Ma, se sei un giocatore di basket e giochi in NBA, il problema è risolto grazie ai milioni di fan in giro per il mondo, ai giornalisti o anche semplicemente… alle nonne. Tanti cervelli messi assieme sono in grado – sfortunatamente non sempre – di partorire idee geniali e, di conseguenza, non è una caso se molti dei soprannomi che vengono dati ai giocatori NBA sono memorabili, riuscendo a volte a prendere il posto del nome di battesimo.
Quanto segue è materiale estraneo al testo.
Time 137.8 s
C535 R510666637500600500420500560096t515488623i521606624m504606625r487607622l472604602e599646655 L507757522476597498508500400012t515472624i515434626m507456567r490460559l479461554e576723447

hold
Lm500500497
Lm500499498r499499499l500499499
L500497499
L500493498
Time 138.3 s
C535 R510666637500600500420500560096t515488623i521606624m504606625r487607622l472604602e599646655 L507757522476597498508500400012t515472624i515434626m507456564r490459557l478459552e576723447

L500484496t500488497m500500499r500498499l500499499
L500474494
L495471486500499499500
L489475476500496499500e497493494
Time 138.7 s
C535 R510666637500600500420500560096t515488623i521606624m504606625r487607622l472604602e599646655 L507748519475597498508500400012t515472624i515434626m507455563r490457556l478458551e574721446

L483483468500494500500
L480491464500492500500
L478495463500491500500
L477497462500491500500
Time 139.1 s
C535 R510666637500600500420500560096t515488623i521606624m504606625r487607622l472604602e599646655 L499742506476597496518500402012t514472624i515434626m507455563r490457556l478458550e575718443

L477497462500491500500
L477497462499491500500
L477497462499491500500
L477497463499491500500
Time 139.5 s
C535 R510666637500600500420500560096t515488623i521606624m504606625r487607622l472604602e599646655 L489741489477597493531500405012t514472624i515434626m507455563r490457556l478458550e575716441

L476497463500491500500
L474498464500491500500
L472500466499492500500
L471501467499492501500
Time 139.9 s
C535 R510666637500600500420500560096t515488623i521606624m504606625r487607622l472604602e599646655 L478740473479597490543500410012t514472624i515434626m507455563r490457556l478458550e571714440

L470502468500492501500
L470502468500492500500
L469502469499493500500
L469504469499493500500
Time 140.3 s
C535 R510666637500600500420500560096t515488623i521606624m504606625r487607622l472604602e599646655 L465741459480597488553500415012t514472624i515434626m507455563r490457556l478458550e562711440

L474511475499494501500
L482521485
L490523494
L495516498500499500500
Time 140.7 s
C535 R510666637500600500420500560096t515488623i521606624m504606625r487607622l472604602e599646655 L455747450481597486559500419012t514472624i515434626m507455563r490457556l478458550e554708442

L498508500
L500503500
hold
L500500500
Ecco quindi una lista – rigorosamente in ordine alfabetico – con i migliori soprannomi dei giocatori NBA che hanno solcato i parquet statunitensi negli anni ’90:

Anfernee Hardaway – “Penny”

Si comincia con uno di quei casi in cui il soprannome, col passare del tempo, ha preso il posto del nome di battesimo, difatti il famoso Penny Hardaway all’anagrafe in realtà risulta chiamarsi Anfernee Hardaway. La motivazione del suo nickname? Semplice: la nonna, con il suo accento tipico del sud degli Stati Uniti, quando lo chiamava “Pretty” sembrava dicesse ogni volta “Penny”. Sicuramente Penny è un gran bel nome, ma Lil’ Penny, che non è un trapper ma un personaggio di una pubblicità Nike (proprio con Hardaway), è molto meglio.